ERISA -- 2008



LaRue v. DeWolff, Boberg & Assocs., Inc.   (U.S. Supreme Court)

Whether 401(k) participant can sue administrator for losses that only affect that participant

James LaRue, an employee with retirement benefits under his company's 401(k) plan, sued the plan administrator alleging the administrator failed to carry out LaRue's investment instructions, resulting in a loss of $150,000 to his account. The lower courts ruled that LaRue's suit was invalid because the Employee Retirement Income Security Act (ERISA) only allows suits on behalf of the plan and not for individual recoveries.

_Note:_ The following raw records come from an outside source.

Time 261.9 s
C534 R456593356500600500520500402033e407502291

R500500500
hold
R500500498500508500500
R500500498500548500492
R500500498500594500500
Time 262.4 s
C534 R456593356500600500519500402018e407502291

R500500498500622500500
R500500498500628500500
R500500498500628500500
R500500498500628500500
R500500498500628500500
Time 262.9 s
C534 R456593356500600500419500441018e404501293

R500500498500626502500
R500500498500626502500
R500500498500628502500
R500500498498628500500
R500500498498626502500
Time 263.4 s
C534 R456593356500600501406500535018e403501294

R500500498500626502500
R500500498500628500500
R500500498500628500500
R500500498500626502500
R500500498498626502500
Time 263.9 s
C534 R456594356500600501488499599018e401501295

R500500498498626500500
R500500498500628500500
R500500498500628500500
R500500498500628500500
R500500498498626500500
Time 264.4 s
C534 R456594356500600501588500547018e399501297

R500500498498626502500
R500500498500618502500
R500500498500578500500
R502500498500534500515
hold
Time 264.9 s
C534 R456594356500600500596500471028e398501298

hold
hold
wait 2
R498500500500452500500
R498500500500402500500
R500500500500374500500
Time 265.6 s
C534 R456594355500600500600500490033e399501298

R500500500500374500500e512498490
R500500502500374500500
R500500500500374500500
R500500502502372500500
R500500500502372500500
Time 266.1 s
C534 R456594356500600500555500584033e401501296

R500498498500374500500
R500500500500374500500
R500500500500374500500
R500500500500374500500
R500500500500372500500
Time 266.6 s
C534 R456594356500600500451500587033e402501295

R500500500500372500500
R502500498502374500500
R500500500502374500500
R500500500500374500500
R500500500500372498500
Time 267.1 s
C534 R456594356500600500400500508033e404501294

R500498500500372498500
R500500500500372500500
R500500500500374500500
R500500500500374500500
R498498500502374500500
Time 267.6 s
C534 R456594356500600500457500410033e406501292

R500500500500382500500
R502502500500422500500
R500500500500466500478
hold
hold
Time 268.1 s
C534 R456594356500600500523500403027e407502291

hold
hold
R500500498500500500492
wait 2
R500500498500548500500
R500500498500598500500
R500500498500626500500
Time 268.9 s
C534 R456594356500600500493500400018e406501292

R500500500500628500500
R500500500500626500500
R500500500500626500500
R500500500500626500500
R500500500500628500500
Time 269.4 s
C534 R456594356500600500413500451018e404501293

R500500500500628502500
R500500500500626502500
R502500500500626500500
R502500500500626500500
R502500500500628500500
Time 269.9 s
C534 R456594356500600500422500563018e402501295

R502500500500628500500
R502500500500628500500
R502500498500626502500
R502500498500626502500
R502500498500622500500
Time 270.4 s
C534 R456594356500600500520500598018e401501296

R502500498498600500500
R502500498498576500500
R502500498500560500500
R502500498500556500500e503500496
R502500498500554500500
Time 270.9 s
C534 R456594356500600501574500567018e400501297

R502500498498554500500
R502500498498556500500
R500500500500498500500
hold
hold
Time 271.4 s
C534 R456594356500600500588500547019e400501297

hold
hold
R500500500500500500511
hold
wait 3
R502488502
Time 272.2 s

The Supreme Court ruled 2/20/08 that ERISA does allow individuals to sue plan administrators even though the only damage alleged is to the individual's own account. The statute provides a remedy for individuals to sue administrators of defined benefit plans (pensions) for fiduciary breaches that affect the ability of the plan to pay out defined benefits, and now this ruling holds that the statute provides a remedy for individuals to sue for breaches that affect the payment of their individual benefits in defined contribution plans. The Court did not address the issue whether ERISA allows suits for money damages under a provision that limits remedies to "equitable relief."

This decision means that 401(k) plan administrators must exercise reasonable care as fiduciaries when carrying out their obligations on behalf of plan beneficiaries. They will still be protected against suits arising from investment decisions made by beneficiaries, but they have to carry out those investment directions according to the provisions in the plan.